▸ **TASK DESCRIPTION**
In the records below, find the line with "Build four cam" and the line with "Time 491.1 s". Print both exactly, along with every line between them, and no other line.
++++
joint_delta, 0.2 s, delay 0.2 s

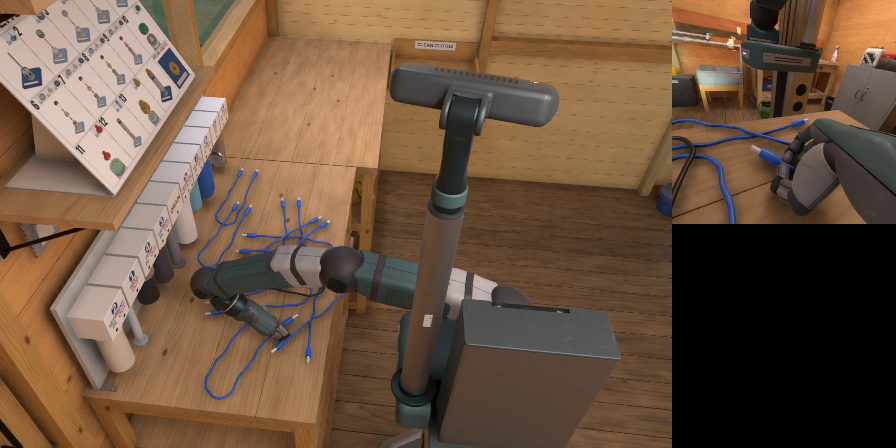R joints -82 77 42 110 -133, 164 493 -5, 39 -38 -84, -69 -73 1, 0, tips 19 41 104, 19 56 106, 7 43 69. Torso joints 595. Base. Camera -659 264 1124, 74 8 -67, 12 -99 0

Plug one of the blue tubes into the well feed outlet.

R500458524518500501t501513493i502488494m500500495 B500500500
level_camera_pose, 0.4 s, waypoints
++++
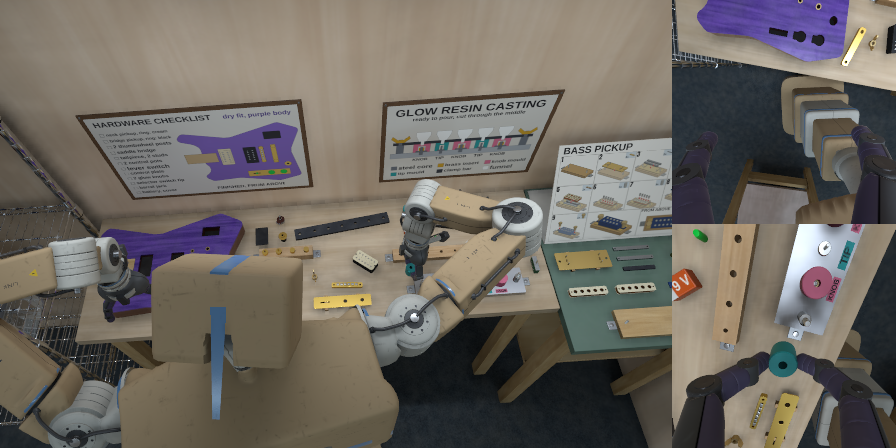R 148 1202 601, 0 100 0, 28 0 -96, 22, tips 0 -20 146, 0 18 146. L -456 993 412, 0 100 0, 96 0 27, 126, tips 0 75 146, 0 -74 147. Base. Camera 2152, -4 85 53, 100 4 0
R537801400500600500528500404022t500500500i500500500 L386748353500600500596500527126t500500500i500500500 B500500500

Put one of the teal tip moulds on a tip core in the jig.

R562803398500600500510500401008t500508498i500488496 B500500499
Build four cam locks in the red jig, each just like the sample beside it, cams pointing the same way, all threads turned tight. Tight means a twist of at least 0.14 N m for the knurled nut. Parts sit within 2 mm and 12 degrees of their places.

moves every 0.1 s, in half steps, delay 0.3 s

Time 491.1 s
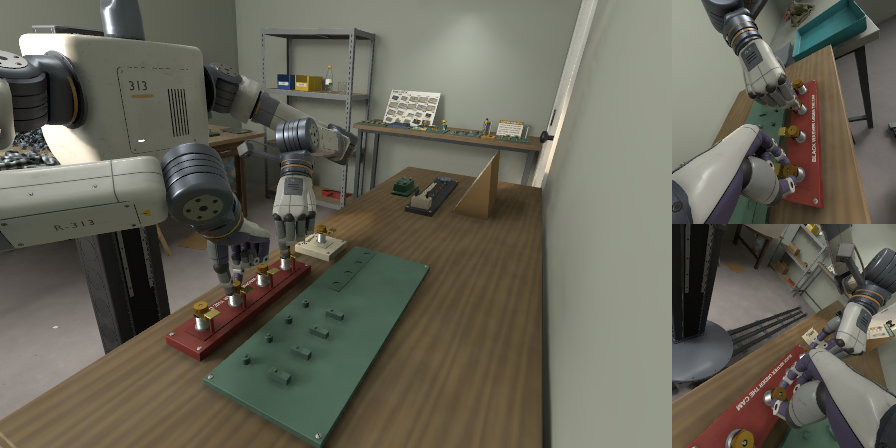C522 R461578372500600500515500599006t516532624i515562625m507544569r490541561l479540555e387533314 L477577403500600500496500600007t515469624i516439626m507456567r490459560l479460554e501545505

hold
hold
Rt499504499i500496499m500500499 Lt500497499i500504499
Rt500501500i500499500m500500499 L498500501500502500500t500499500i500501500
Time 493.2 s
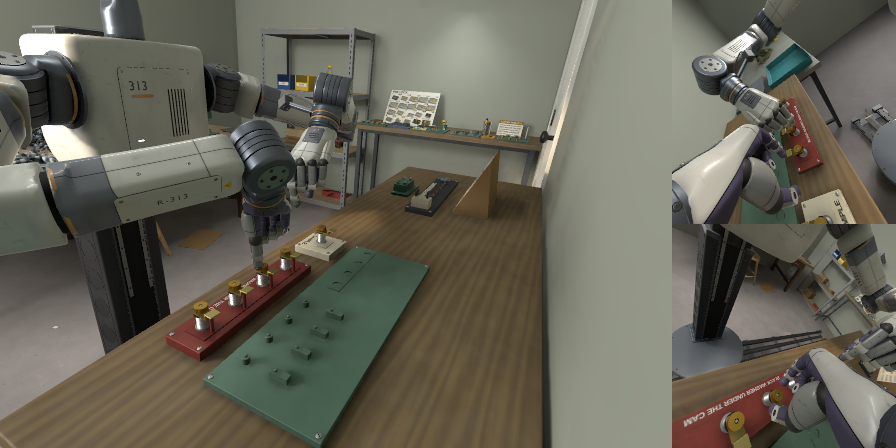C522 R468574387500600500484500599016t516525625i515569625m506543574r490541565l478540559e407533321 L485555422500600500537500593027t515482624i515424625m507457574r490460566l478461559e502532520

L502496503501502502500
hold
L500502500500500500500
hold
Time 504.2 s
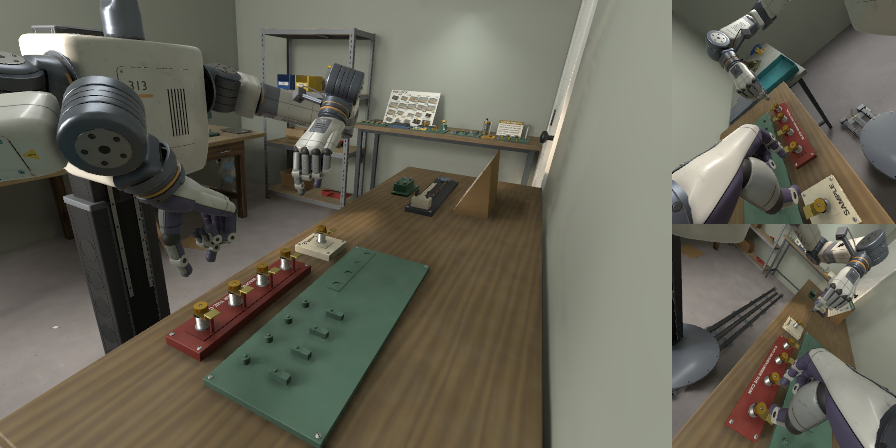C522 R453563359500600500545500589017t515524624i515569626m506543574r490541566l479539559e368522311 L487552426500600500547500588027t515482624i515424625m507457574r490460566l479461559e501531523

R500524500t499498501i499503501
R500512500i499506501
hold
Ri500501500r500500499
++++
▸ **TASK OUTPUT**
Build four cam locks in the red jig, each just like the sample beside it, cams pointing the same way, all threads turned tight. Tight means a twist of at least 0.14 N m for the knurled nut. Parts sit within 2 mm and 12 degrees of their places.

moves every 0.1 s, in half steps, delay 0.3 s

Time 491.1 s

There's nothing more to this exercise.